/RegioSQM20

RegioSQM20 predicts the regioselectivity of electrophilic aromatic substitution reactions in heteroaromatic systems.

Primary LanguagePythonMIT LicenseMIT

RegioSQM20

RegioSQM20 predicts the regioselectivity of electrophilic aromatic substitution reactions in heteroaromatic systems. The reactive sites are identified using semiempirical quantum mechanical calculations based on the open source software package xTB.

The program generates possible tautomers of the input molecule by employing RDKit (v. 2020.03.1 or newer), and highlights reaction sites with relative proton binding affinities below 1 kcal/mol (green circles) and 3 kcal/mol (red circles) for all tautomers with relative energies below 15 kcal/mol.

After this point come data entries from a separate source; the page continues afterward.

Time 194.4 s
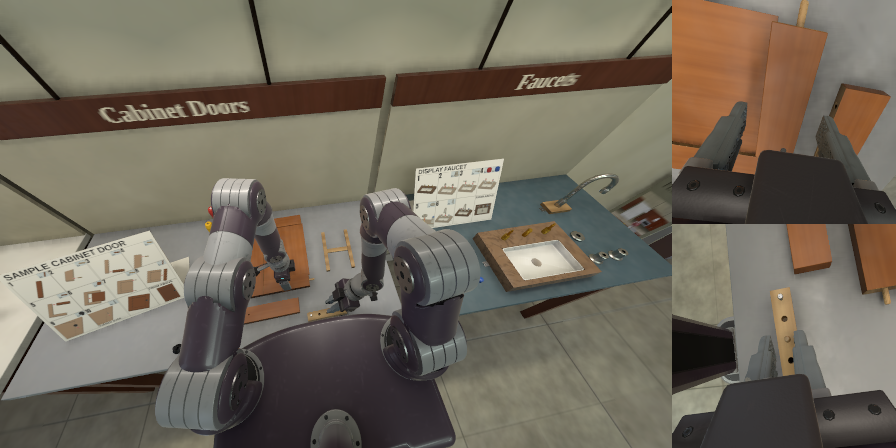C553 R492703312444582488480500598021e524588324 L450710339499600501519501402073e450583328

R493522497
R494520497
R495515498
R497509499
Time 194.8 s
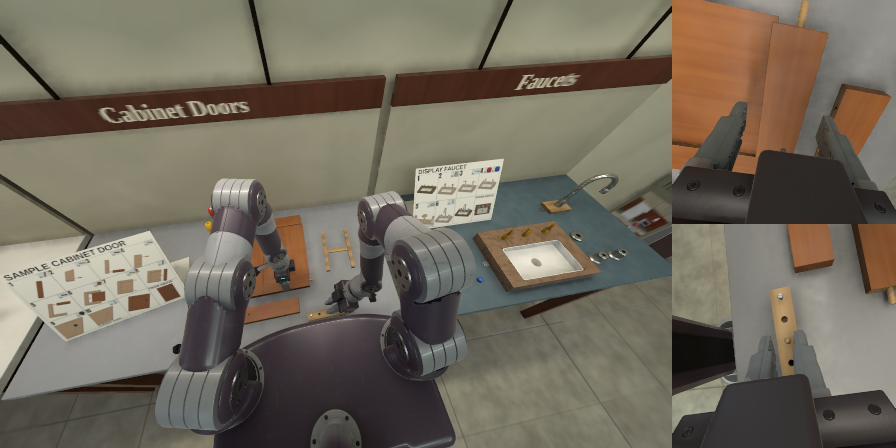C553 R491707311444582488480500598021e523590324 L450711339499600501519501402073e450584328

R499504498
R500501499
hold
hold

Furthermore, RegioSQM20 assings a qualitative prediction of the reactivity to each tautomer (low, medium, or high) based on the absolute proton affinity of the most stable protonated isomer.

More information is available at the RegioSQM20 paper.

Installation

We recommend using anaconda to install the following packages in a Python 3 environment:

- xTB v. 6.3.2 or newer (https://github.com/grimme-lab/xtb)
- RDKit v. 2020.03.1 or newer (http://www.rdkit.org/docs/Install.html)
- obabel v. 2.4.1 or newer (https://openbabel.org/docs/dev/Installation/install.html)
- ASE (https://wiki.fysik.dtu.dk/ase/)

RegioSQM20 depends on xTB for quantum calculations, OpenBabel for molecular format convertion, ASE for unit conversion, and RDKit in the Python environment for everything else.

Note the following:

  1. The path to your Python environment must be specified in the regiosqm/conf_search.py file.
  2. The number of CPUs/molecules and CPUs/conformer has to be specified in the regiosqm/regiosqm.py and regiosqm/conf_search.py files, respectively. (Setting CPUs/molecules = 2 and CPUs/conformer = 4 will allow RegioSQM20 to use a maximum of 2*4=8 CPUs that you must have available.)

Usage

An example of using RegioSQM20:

# Create predictions for the molecules in example.smiles:

cd example

python ../regiosqm/regiosqm.py -r compounds.smiles


# Create predictions for the molecules in example.smiles and highlight the experimentally observed reaction sites (black circles):

cd example

python ../regiosqm/regiosqm.py -e -r compounds.smiles

The results are now parseable from the results file, or viewable by 2D structures with regioselective indicators (in .svg format).